Staff workers have kept true to the FRC’s mission since it originally had been called the “Ron Wood Project” in 1995. Wood, who died in 1994, worked in juvenile justice and was diagnosed with a terminal disease but envisioned a truancy center in Carson to help youth struggling in school.

Buckingham said the issue still reflects the original concept that ignoring education leads to larger community problems. Local partnerships with the Carson City School District, Carson City Health and Human Services, Friends in Service Helping or other community organizations makes tackling common challenges easier, she said.

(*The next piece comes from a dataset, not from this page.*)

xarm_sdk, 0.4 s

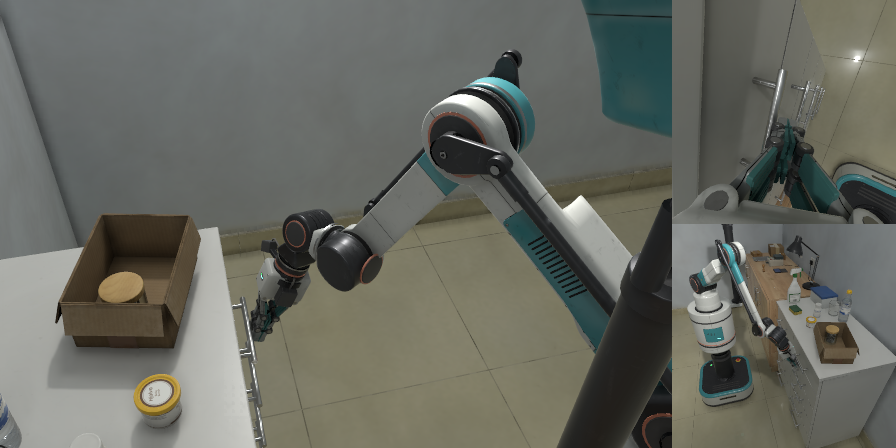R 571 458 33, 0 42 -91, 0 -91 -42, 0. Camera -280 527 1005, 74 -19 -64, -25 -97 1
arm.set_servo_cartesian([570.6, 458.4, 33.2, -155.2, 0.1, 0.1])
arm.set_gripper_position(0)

“We do still carry that torch for prevention of chronic absenteeism and prevention of truancy by really trying to meet the families where they are and work with them individually and not kind of a blanket process,” she said. “We do have family communication classes. Sometimes the kids and the families, they're at loggerheads. You know how that goes.”

All of the programs that affect adults and children are powered by a team of 26, Buckingham said. Some of its experts began as social work interns from the University of Nevada, Reno and have stayed on throughout the years.

Bilingual services are available to address Carson’s increasing diversity. It also is Section 504 compliant to assist individuals with disabilities. Ron Wood offers access to interpreters or technologies for the sight or hearing impaired.

The growing community brings increasing changes and needs, and it means adjusting the center’s responses.

“I think the only way that we have been as successful as we are is the fact that we do need to adapt,” she said. “We do need to look forward to what the current need is and what the need is in the community.”